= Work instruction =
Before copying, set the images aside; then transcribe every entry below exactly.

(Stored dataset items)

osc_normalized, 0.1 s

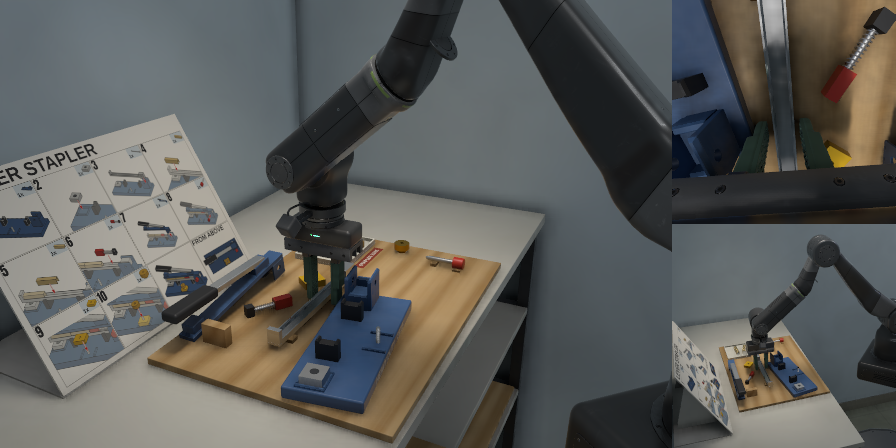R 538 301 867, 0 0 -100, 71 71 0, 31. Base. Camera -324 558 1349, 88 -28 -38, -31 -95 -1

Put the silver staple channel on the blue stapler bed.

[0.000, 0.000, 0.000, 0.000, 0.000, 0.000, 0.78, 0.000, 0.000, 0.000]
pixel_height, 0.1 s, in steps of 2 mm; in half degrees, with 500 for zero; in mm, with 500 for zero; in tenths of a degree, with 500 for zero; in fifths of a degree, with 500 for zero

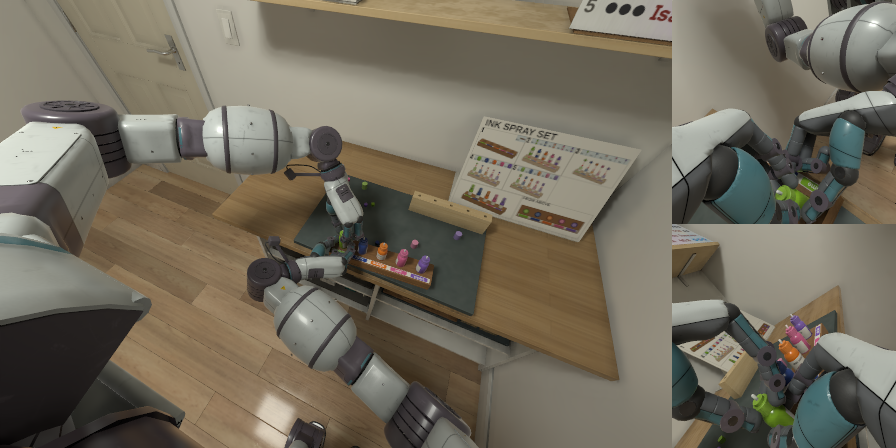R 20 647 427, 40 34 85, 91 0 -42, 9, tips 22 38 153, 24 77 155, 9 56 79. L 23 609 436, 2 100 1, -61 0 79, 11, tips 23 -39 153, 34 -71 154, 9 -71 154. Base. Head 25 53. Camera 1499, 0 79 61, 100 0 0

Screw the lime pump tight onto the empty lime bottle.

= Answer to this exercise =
osc_normalized, 0.1 s

R 538 301 867, 0 0 -100, 71 71 0, 31. Base. Camera -324 558 1349, 88 -28 -38, -31 -95 -1

Put the silver staple channel on the blue stapler bed.

[0.000, 0.000, 0.000, 0.000, 0.000, 0.000, 0.78, 0.000, 0.000, 0.000]
pixel_height, 0.1 s, in steps of 2 mm; in half degrees, with 500 for zero; in mm, with 500 for zero; in tenths of a degree, with 500 for zero; in fifths of a degree, with 500 for zero

R 20 647 427, 40 34 85, 91 0 -42, 9, tips 22 38 153, 24 77 155, 9 56 79. L 23 609 436, 2 100 1, -61 0 79, 11, tips 23 -39 153, 34 -71 154, 9 -71 154. Base. Head 25 53. Camera 1499, 0 79 61, 100 0 0

Screw the lime pump tight onto the empty lime bottle.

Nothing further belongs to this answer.